While for American Jews the latke (potato pancake) is the dish most associated with Hanukkah, in Israel it is the sufganiyah, or jelly doughnut. But—contrary to popular belief—the latter as much of the former has its origins in Ashkenazi cuisine. Jam-filled pastries, writes the great Jewish food writer Gil Marks first originated in Germany, whence they spread eastward (2010):
Poles named jelly doughnuts pączki (flower buds). Polish Jews fried these doughnuts in schmaltz or oil instead of lard and called them ponchiks. In certain areas of Poland, they became the favorite Hanukkah dessert. . . . Polish-Jewish immigrants brought ponchiks to Israel, along with the custom of eating them on Hanukkah. In Israel, however, ponchiks soon took the name sufganiyah (plural, sufganiyot), from a “spongy dough” mentioned in the Talmud, [called] sofgan or sfogga.
In the late 1920s, the Histadrut, the Zionist labor federation, decided to champion the less widespread jelly doughnut as a Hanukkah treat rather than l’vivot (latkes), because latkes were relatively easy and homemade, while sufganiyot were rather difficult for most home cooks, thereby providing work (preparing, transporting, and selling the doughnuts) for its members.

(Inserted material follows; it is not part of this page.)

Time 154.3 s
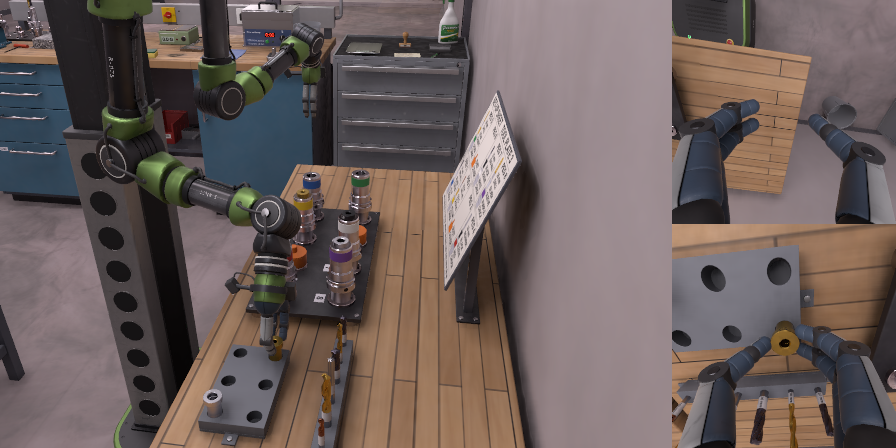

Companies began turning out the doughnuts days or even weeks before Hanukkah, stretching both the amount of work and the period of enjoyment for eating them, although there are those who insist on waiting to eat one until after lighting the first candle. Sufganiyot subsequently emerged as by far the most popular Israeli Hanukkah food.
In 2009, about 18 million sufganiyot were consumed in the weeks before and during the holiday, or about three doughnuts per Israeli, with the with the Israeli Defense Force alone purchasing around a half million that year.